House debates
Thursday, 12 February 2015
Questions without Notice
Child Care
2:53 pm
Scott Morrison (Cook, Liberal Party, Minister for Social Services) Share this | Hansard source
As I said to the House earlier this week, we spend $7 billion of taxpayers money seeking to do one very important thing, and that is to help families, particularly families on middle to lower incomes to ensure that they can have those two incomes and get back into work and to support families to be able to support themselves. I have given an invitation to those in the opposition, and specifically to the shadow minister who has asked the question. What I believe is necessary here is for the parties to come together to support a package that families need when it comes to child care. There has been a history of policy in this area where some of it has worked and some of it has not worked.
It is true that, under those opposite, childcare fees went up by over 50 per cent. It is true they lifted the rebate by 30 per cent to 50 per cent, and it did not get any of these women back into work after they had children. The risk is that, if you get this policy wrong, you are inviting young families to get trapped in a welfare net. I say this directly to the opposition: if you want to play politics with this issue you can do that, but you will be letting down families who are depending on us to get this right.
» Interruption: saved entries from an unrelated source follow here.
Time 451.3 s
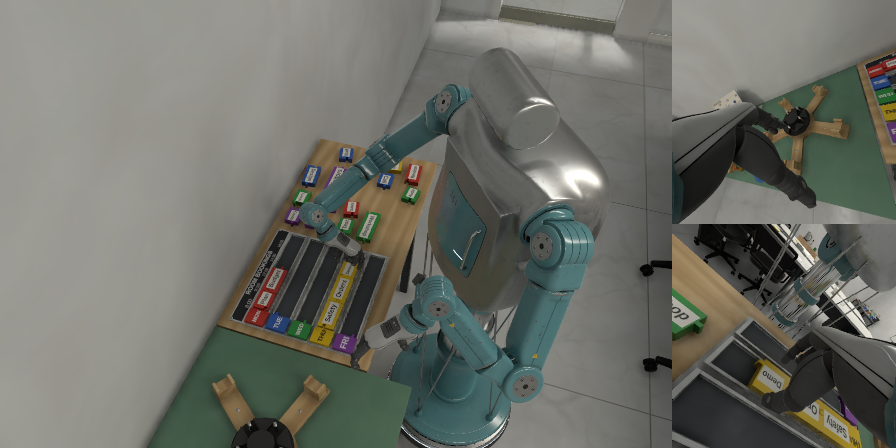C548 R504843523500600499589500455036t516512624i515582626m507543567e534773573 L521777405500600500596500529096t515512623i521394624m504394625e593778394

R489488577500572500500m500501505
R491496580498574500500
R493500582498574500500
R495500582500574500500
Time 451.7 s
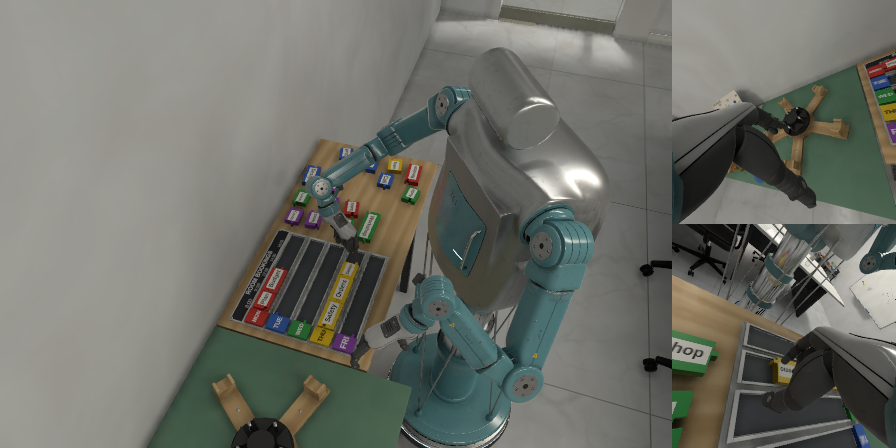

Under the opposition, when they were in government, they introduced new regulations and new rules which put up the price of child care. They locked that up in legislation which will make it very difficult to keep the cost pressures on child care going down. We are looking to deal earnestly and seriously with this issue, and the challenge for the opposition is: are they prepared to come forward with real solutions and engage with the government? If they are not, then what they can be accused of is engaging, as the Leader of the Opposition does constantly, in unfunded empathy—happy to run around and empathise with every problem but never bring forward a solution and never bring forward funding for that solution.
What we see in the Leader of the Opposition is not a test match performer but a big bash slasher—a big bash slasher who is happy to go for the big hit, for the big slash, the big populist effort, but he cannot put it in week in and week out unless he is putting it in to someone else who he used to work for. That is what the Leader of the Opposition does. What we need are politicians in this place who are going to work together to solve this problem like we solved together the issue of the NDIS.